Question

The value of Planck's constant is $ 6.63 \times 10^{-34} \,Js.$ The velocity of light is $3.0 \times 10^8\, ms^{-1}$. Which value is closest to the wavelength in nanometers of a quantum of light with frequency of $8 \times 10^{15}\, s^{-1}$?

• A. $4 \times 10^1$
• B. $3 \times 10^7$
• C. $2 \times 10^{25}$
• D. $5 \times 10^{-18}$

Answer 1

The Correct Option is A

To find the wavelength of a quantum of light, we can use the relationship between the speed of light (c), frequency (\nu), and wavelength (\lambda) given by the formula:

c = \lambda \nu

Where:

• c = 3.0 \times 10^8 \, \text{ms}^{-1} (speed of light)
• \nu = 8 \times 10^{15} \, \text{s}^{-1} (frequency)
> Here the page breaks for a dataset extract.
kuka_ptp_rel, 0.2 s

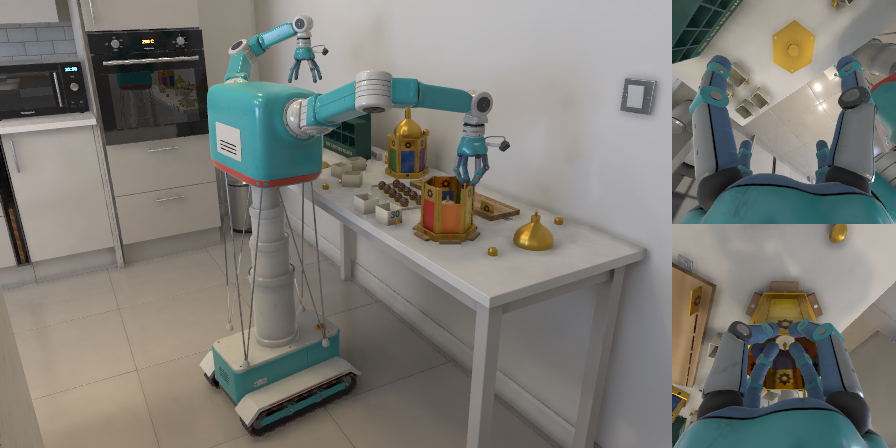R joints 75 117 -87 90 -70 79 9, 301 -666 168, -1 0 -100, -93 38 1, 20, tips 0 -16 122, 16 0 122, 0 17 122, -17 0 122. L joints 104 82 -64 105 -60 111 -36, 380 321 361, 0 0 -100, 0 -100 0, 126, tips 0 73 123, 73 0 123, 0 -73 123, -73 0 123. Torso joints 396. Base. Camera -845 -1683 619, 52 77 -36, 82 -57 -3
We want to find \lambda, the wavelength.

Rearranging the formula to solve for \lambda gives:

\lambda = \frac{c}{\nu}

Substituting the known values:

\lambda = \frac{3.0 \times 10^8}{8 \times 10^{15}} \, \text{m}

Calculating the above expression:

\lambda = \frac{3.0}{8} \times 10^{8-15} \, \text{m} = 0.375 \times 10^{-7} \, \text{m}

Converting meters to nanometers (1 m = 10^9 nm):

\lambda = 0.375 \times 10^{-7} \times 10^9 \, \text{nm} = 37.5 \, \text{nm}

This value is closest to the option 4 \times 10^1 \, \text{nm}.

Therefore, the correct answer is 4 \times 10^1.